Emily Sawyer
School: Brian McMahon High School
Grade: 9
1st year at YWI
The Woman by the Window (Continued)
…..and puts down his suitcase in the same corner of the cramped apartment. He walks into the mini kitchen and checks for food on the stove. He sees none and starts on a rampage. He flips over pots and pans and chairs and the couch and almost breaks the chandelier over the dining room table. He walks over to his silent and drawn wife and demands that she gets up and makes food. She somberly looks up at her spouse and gives him a longing look of discomfort and displeasure. He realizes that she is no help and quickly picks up the phone to call for takeout. He’s too lazy to go out and get food for himself. She wished he could fend for himself like she can, but he’s incapable of living alone. That’s why she won’t leave. He dials, orders, and quickly hangs up. He walks into the bedroom and sees that it isn’t clean as expected. Again he starts on a rampage of yelling and throwing and punching his scared wife. She screams and yells along with him, but her voice is drowned out by his overpowering screams. Why don’t I leave, why don’t I leave? Help, please help, she thinks as he beats her once again. He gets his belt from his creased khaki pants and starts to beat her with it. He’s expressing his frustration from work, from the dirty, dusty apartment, the frustration from his life. He loves to take it out on his wife because she won’t fight back. He can still remember the day that he had beat her into a chair by the window. That was the most viscous beating of all. She still had scars on her face and arms because of that beating. It had hurt her so bad that she has stayed in the chair by the window, not moving, not expressing a need for her husband. He was okay with that; she would never move when he beat her, and he liked that………
She was thinking. She was remembering. She was crying. She was in pain. She hated that man. She never wanted to see him again. She hoped she didn’t. She sat there until nightfall when she heard a knock on the door. She didn’t get up. She just sat there, staring at the door. As she looked down, she saw another envelope with the words eviction notice written on it. She brushed it off and looked back at the window. Soon her husband would come home for the bar and she would be beat again…….

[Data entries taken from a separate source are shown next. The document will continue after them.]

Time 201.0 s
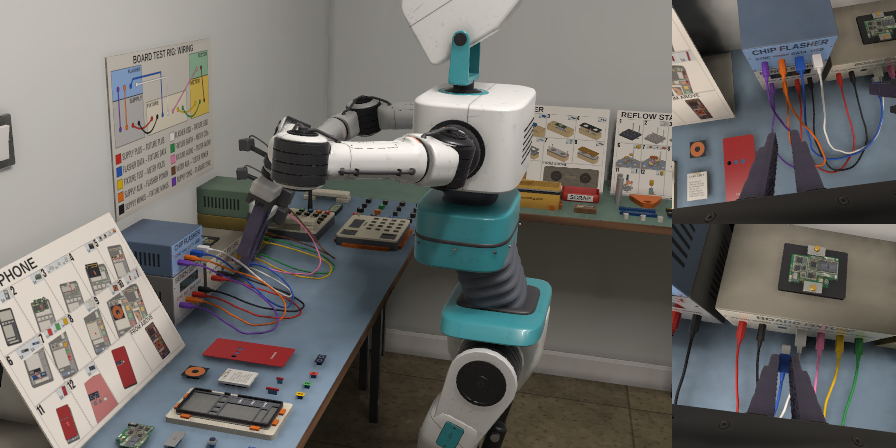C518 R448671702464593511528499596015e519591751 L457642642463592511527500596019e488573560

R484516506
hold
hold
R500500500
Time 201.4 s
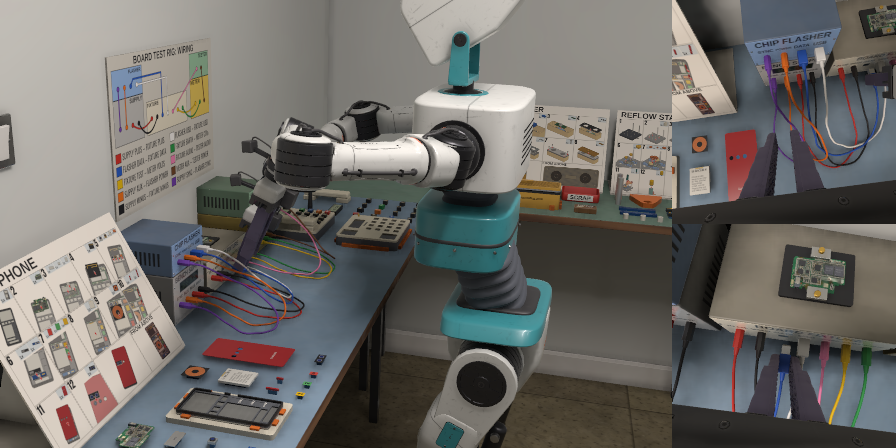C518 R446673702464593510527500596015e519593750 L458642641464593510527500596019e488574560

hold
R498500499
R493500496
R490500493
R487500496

It was 1 a.m. when she heard keys jiggling at the door. He walked in silently and put his suitcase in the same dirty corner. Unusually, he walked right into the bedroom and came out with a belt from the closet. He walked over and told her to stand up. She had never stood up from the spot for twenty-two years; she wasn’t planning on doing it tonight. He demanded her to get up, and she still refused. He whipped her over and over, forcing her to stand. It had been twenty-two years and now she finally stood. He kept whipping her, forcing her into the bedroom. He grabbed her and threw her onto the bed. She could smell the liquor on him as he jumped on her and started forcing his lips to hers. He kissed her hard, but ever so softly; the touch of his lips made her cringe. He began taking her clothes off, and she didn’t stop him. She realized that she wouldn’t be able to do anything- he was drunk and she was weak. In the next few seconds her clothes were off and he was taking off his. She hadn’t realized that this would happen, but it was right now: she was literally getting raped. She suddenly panicked and gasped for fresh air because she had been breathing his smoky, stained clothes for a few minutes now. She smelled liquor and smoke and dust and she couldn’t take it. But she couldn’t get up. He was forcing her down. Suddenly she felt a sharp jolt and he started to groan. She felt something inside of her that wasn’t there before, but it was gone in seconds. He rolled off of her, out of breath, still groaning, grabbing her tightly and not letting go. She tried to move but he pulled her down, so she sat there quietly, drifting into a deep sleep……
She looked over at the alarm clock and it was about 3 a.m. She could feel that he had rolled over onto her again. He was awake, and he was doing it again. She could feel it again, and this time it felt worse. It was there for minutes; he groaned the whole time and she breathed heavily. He rolled over once again, and they both fell asleep in sync.
It was about 9 a.m. when she awoke again. She realized what had happened only a few hours ago. She couldn’t take anymore. She got up, slipped on her shoes, took some money from her husband’s “secret” stash, and walked out the door. She wasn’t going to return; she was going to start to stand up for herself, and this was the start.